By Richard Bejtlich, Principal Security Strategist, Corelight
When we hear the phrase “first, do no harm,” most of us think of the Hippocratic Oath and its guidance for physicians. I was surprised to learn that the phrase as translated does not actually appear in the Greek, and that the origins are more modern, dating from the 17th century, and likely simply congruent with the Greek theme. I pondered these deep mysteries because I realized “first, do no harm” should be a requirement for anyone responsible for network security monitoring (NSM). In this post I will examine its relevance and discuss why implementing NSM via passive instrumentation delivers on the promise of the Hippocratic Oath.
I was inspired to write this story after reading an online security discussion. The original poster (OP) said he wanted to use a Raspberry Pi to monitor a family member’s home network. The OP was not sure how to do this. As I read the post, I imagined the common home network environment consisting of an Internet service provider (ISP) all-in-one access router and WiFi gateway. One end of the box connects to the ISP line from outside the residence, and users can either connect to the router via a few (often four) Ethernet ports, or more common, WiFi on several bands.
I was disturbed by several of the replies to the OP’s question. One person recommended making the Pi a new gateway, such that all traffic had to route through it. In this scenario, the Pi is either a so-called “one legged router” with its one native interface, or by adding a second network interface card (NIC) via a USB port, it works like a regular multi-interface router. Once the Pi is routing traffic (and I’m not even sure how this might work, given that the ISP device must still provide WiFi access), one could run NSM software on the Pi to inspect network traffic.
Another person recommended ARP spoofing the gateway, such that the Pi pretends to be some upstream device in the path from the Wifi client to the ISP network. In this scenario, the Pi is again either a one-legged or two-legged router, except that it is using essentially a “hacking” technique to fool clients that it is the device to which traffic should be sent when a client wishes to visit the Internet. Again, once it is seeing traffic, the Pi inspects it by running NSM software.
Another person contributed to the conversation by saying the OP could run a full packet capture application on the Pi once it saw traffic. Remember that NSM suggests three main data types for collecting and analyzing data — full packet capture (FPC), transaction or session logs, and alert data. FPC is self-explanatory, whereas transaction data is the sort of logging provided by Zeek and Corelight, and alert data is provided by an intrusion detection system like Suricata or Snort.

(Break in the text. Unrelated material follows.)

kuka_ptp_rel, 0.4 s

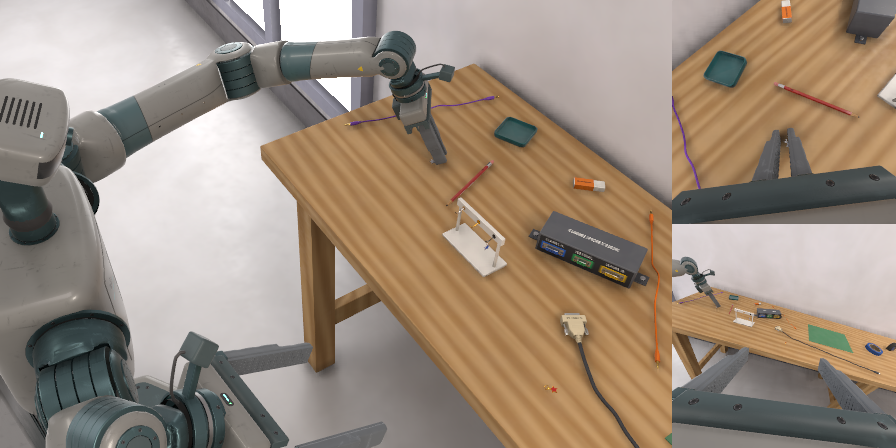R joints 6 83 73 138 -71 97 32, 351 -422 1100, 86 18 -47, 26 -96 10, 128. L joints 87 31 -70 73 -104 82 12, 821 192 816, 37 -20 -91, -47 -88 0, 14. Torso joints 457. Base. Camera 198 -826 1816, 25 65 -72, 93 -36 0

As a NSM professional, to be honest, I was horrified by these recommendations. I realized that I had internalized the moral “first, do no harm” when introducing NSM to an environment.
NSM should strive to be a passive, non-interfering element of network security. Ideally, NSM applies zero impact to the network, aside from a safe physical access point. This is most effectively created by a network tap, preferably one engineered to fail open in the absence of electrical power. The NSM platform connects to a passive interface on the tap, and in no way interferes with the network. I do not recommend using network taps with ports that allow injecting traffic on the monitoring ports. I would much rather be able to tell the C-suite that their new NSM enterprise sensor grid is incapable of interfering with the network, by design. If one cannot deploy taps, then a secondary option is to use switch span ports. These must be carefully configured and monitored for changes. One must be careful that network administrators neither disable the span port nor affect the behavior of their switch due to the load introduced by spanning network traffic.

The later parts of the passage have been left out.